Os historiadores brasileiros estão interessando-se pela questão, mas volto a dizer que existem poucos, que há pouco estudo. São mais de cem anos de cinema e 60 anos de televisão. Isso precisa ser mais tematizado. E, mesmo que se fale sobre isso, a tendência é que se lide com a questão de maneira simplista, não considerando o audiovisual em sua complexidade. Precisa haver uma maior sofisticação e reflexão sobre o universo da imagem. O filme Tropa de Elite, por exemplo, é um fenômeno social, e um prato cheio para cientistas sociais. Há um fenômeno social por trás da explicação para o que atrai o público nesse tipo de filme, ou seja, trata-se do universo da recepção do público.

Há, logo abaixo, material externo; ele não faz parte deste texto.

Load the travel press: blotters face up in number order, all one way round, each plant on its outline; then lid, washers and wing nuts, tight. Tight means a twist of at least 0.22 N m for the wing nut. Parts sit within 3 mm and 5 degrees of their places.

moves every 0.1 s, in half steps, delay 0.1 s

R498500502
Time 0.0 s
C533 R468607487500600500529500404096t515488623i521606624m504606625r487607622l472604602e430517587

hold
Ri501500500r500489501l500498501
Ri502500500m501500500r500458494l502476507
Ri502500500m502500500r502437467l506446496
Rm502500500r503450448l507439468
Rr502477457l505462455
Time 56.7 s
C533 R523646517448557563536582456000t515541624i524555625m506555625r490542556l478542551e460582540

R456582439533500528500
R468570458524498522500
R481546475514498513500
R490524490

Porque até aqui estamos falando da emissão, de como o filme é feito, do contexto de produção. Mas o universo da recepção é ainda mais complexo e menos óbvio, impossível de simplificar.

Como a comunidade acadêmica internacional enxerga a importância da televisão brasileira e dos estudos brasileiros na relação entre audiovisual e história?

Existe a consciência internacional da importância da televisão brasileira, mas existem fenômenos semelhantes no mundo inteiro; franceses, alemães estudam, em todos os países se estudam o cinema e a TV em relação com a história. O Brasil tem grandes sucessos internacionais, como a novela Escrava Isaura, e a grande exportação das novelas brasileiras. Mas o fenômeno de pensar a TV e o cinema como história e como construção de identidade nacional é mundial. O próprio cinema americano, Hollywood, tem essa força.

Você acha que é possível comparar o papel de construção de identidade nacional das novelas no Brasil com o da indústria cinematográfica de Hollywood para os Estados Unidos?

Sim, acho que é possível fazer essa comparação. Hollywood tem a mesma força, nos Estados Unidos, de formar uma identidade nacional, que as novelas também têm no Brasil. Guardando as devidas proporções, é claro, pois as novelas são mais destinadas ao consumo do público interno, enquanto os filmes hollywoodianos foram para o mundo inteiro. O Brasil não teve, no cinema, a mesma força de Hollywood nos Estados Unidos, mas a indústria televisiva cumpriu esse papel.